Usagers de la route
Le saviez-vous ?
 
L
e saviez-vous ? Le passage devant un tribunal n’est pas systématique pour sanctionner les petits excès de vitesse. En revanche, il est systématique pour un excès de vitesse supérieur à 50 km/h
La lutte contre les infractions au Code de la route s'est grandement intensifiée en 15 ans. Il y a, en 2011, 7 fois plus d'infractions traitées par les services de police ou de gendarmerie qu'il n’y en avait en 1996. Or, traiter autant d'infractions (plus de 7 millions en 2011) nécessite d'automatiser le processus entre le contrôle et la sanction de l’infraction, et de ne faire comparaitre devant les tribunaux que les personnes ayant commis les infractions au Code de la route les plus graves. Au risque sinon d'engorger complètement les tribunaux. Les excès de vitesse représentent la part la plus importante des infractions au Code de la route (78 % des infractions). Cette part n’est pas prête de diminuer, surtout quand on sait qu’il est désormais formellement interdit aux usagers de la route d’utiliser des avertisseurs de radar pour tenter d’éviter les contrôles. Juger tous les cas d’excès de vitesse devant un tribunal serait dès lors un vrai risque de définitivement engorger tous les tribunaux de France. Ainsi, pour les excès de vitesse, il a été décidé qu’un excès de vitesse supérieur à 50 km/h serait le seuil a partir duquel le passage devant un tribunal serait systématique.

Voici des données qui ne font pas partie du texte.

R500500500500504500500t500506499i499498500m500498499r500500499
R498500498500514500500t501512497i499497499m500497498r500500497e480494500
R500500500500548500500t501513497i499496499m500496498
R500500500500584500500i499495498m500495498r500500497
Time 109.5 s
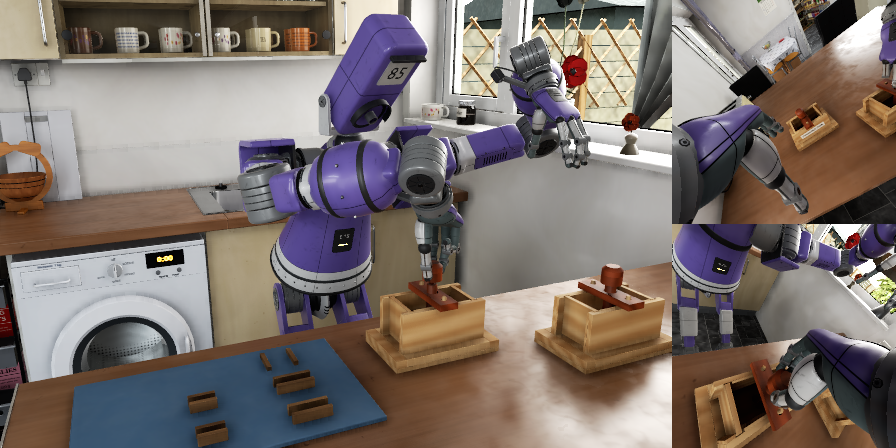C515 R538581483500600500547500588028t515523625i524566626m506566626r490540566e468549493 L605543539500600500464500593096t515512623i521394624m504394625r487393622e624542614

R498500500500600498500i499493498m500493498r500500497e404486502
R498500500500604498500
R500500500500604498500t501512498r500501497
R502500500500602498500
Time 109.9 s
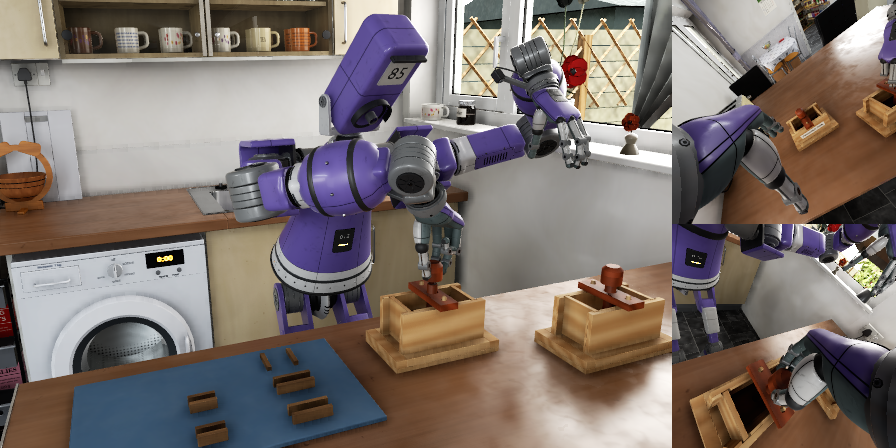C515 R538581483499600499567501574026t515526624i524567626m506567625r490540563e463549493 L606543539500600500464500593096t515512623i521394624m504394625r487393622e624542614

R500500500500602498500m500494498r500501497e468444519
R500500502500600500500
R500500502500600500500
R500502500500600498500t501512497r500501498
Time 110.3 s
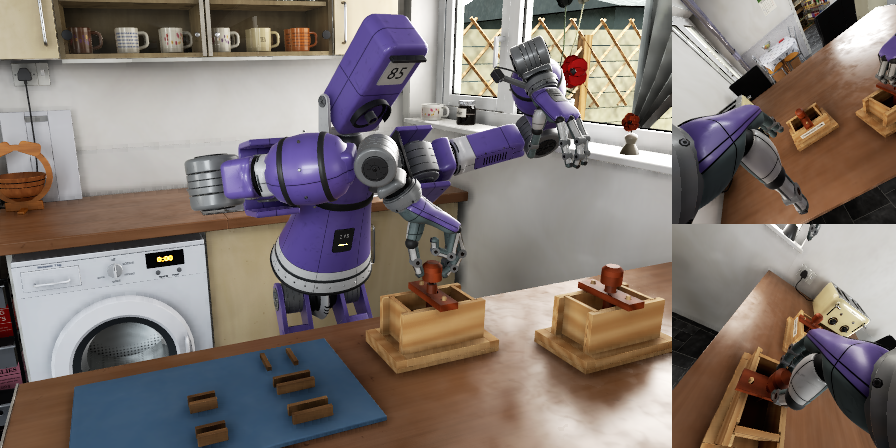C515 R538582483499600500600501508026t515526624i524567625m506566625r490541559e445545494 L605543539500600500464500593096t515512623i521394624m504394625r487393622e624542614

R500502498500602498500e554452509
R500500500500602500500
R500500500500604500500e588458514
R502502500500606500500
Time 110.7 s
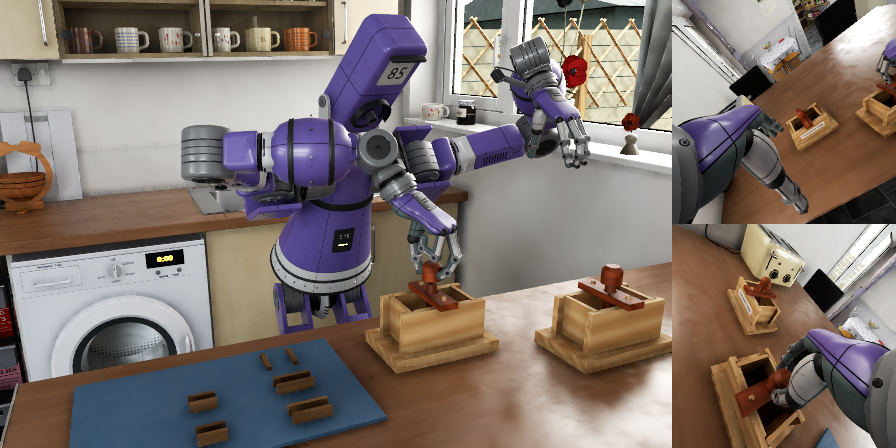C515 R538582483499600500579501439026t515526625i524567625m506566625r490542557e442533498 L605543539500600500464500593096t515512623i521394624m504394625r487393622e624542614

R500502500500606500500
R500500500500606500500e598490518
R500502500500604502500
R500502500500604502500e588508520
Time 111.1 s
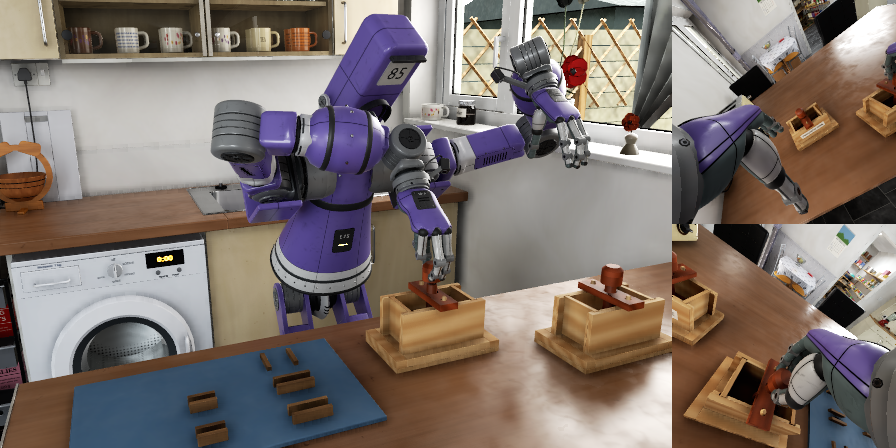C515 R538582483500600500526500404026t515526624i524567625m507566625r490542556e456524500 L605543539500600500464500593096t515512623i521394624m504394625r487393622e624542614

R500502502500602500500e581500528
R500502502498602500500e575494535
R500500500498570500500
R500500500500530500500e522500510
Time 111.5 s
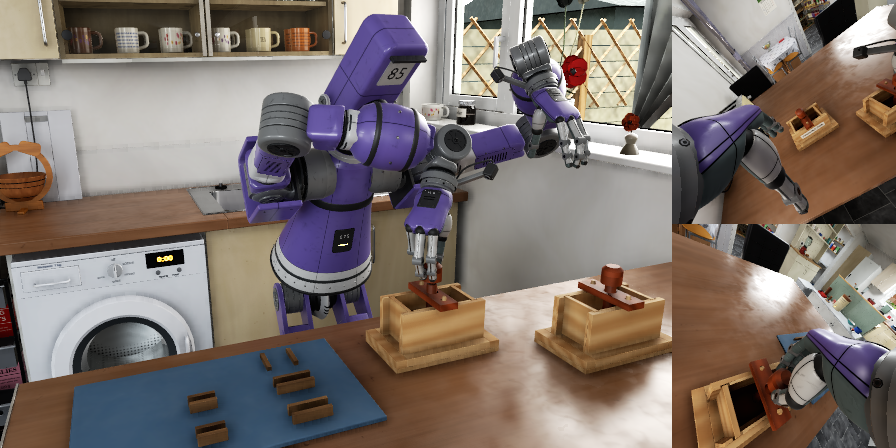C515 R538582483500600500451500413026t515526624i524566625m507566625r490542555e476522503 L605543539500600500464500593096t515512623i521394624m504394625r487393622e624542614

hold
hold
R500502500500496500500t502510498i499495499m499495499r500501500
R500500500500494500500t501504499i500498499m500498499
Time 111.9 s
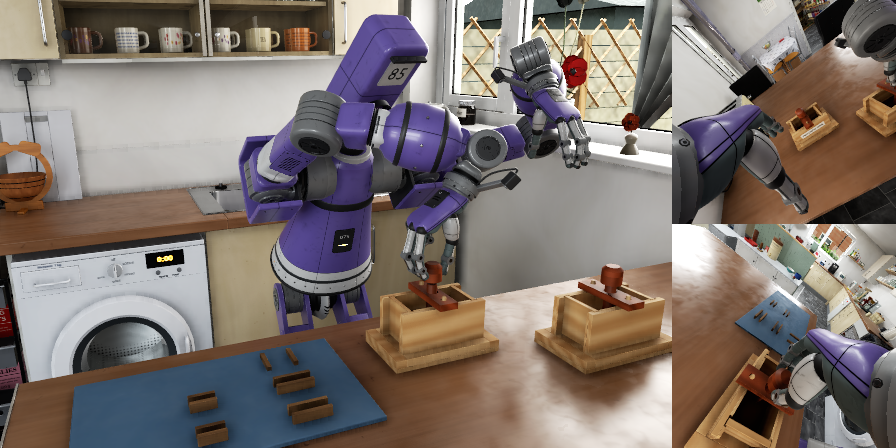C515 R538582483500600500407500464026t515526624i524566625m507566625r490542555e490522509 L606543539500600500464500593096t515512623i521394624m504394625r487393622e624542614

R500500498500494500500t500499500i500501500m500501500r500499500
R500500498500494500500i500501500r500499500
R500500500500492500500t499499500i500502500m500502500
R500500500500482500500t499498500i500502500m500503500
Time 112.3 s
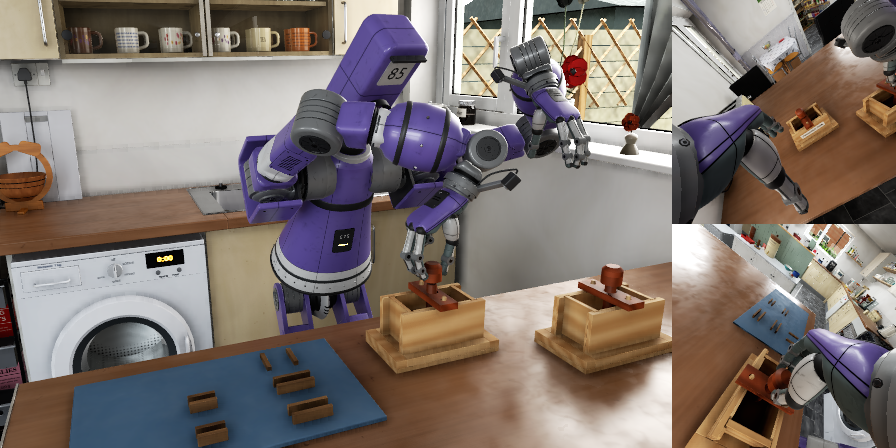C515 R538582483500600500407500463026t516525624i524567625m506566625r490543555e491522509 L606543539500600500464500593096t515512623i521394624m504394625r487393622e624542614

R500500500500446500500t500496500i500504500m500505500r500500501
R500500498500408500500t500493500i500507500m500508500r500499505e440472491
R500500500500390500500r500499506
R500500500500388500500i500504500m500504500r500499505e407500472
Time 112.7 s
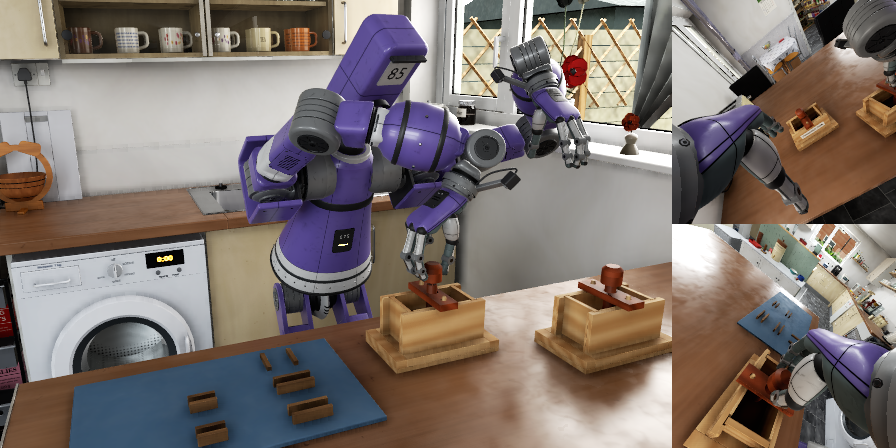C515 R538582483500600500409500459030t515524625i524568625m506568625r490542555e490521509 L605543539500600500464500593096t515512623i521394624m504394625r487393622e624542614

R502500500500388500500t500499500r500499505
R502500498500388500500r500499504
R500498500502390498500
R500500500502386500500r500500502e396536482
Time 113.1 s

Le législateur sanctionne durement la vitesse excessive. La sanction est proportionnée au dépassement de la vitesse autorisée. Les excès de vitesse inférieurs à 20 km/h sont les excès de vitesse les plus faiblement sanctionnés. Ils donnent lieu à la perte de 1 point sur le permis de conduire et au paiement d'une amende forfaitaire (de 68 euros si l'infraction est commise hors agglomération, 135 euros si l'infraction est commise en agglomération). Puis les sanctions se durcissent par tranche de dépassement de 10 km/h au-dessus de la vitesse limite autorisée. Si l'excès de vitesse est compris entre 20 et 30 km/h, 2 points sont retirés du permis de conduire. SI l'excès de vitesse est compris entre 30 et 40 km/h, 3 points sont retirés et 4 points si l'excès de vitesse est compris entre 40 et 50 km/h.

Pour ces infractions au Code de la route, les sanctions sont une amende et une perte de points. En revanche, le passage devant le tribunal de police n'est pas systématique. Il n'intervient qu'en cas de contestation. Quelle que soit la contestation : contestation du procès-verbal, contestation d’une photo prise par un radar. Dans ce cas, l'infraction est jugée. La sanction, que la personne encourt alors, ne correspond plus aux grilles de l'amende forfaitaire, l'amende est fixée librement par le tribunal. Mais les retraits de points encourus sont les mêmes que si la personne n'avait pas contesté.
Lorsque l'excès de vitesse dépasse la vitesse limite autorisée de plus de 50 km/h, le passage devant le tribunal de police est systématique. L'infraction est punie à l'article R413-14-1 du Code de la route. Elle donne lieu à un retrait de 6 points du permis de conduire, une amende prévue pour les contraventions de 5ème classe (jusqu'à 1.500 euros), une possible annulation du permis de conduire pour 3 ans sans possibilité d'aménagement pour raisons professionnelles, une obligation de suivre à ses frais un stage de sensibilisation routière et la confiscation du véhicule lorsque l'auteur de l'infraction en est propriétaire.

Quand on commet une infraction au Code de la route, il est difficile de savoir si c'est une bonne chose de ne pas passer devant un tribunal. Bon nombre d'usagers de la route préfèrent ne pas passer devant un tribunal. La sanction est sans doute ainsi plus impersonnelle. Mais du coup, elle n'a pas la valeur pédagogique que peut avoir une sanction prononcée par un juge. Ce n'est parfois qu'au moment où l'usager de la route voit son permis de conduire annulé qu'il prend conscience de la dangerosité de son comportement. Mais il est alors trop tard. Trop tard également pour songer à récupérer des points sur son permis de conduire. En outre, lorsque l'usager de la route ne passe pas devant un tribunal, il ne peut pas se faire entendre et avancer des circonstances atténuantes tentant d’expliquer son geste.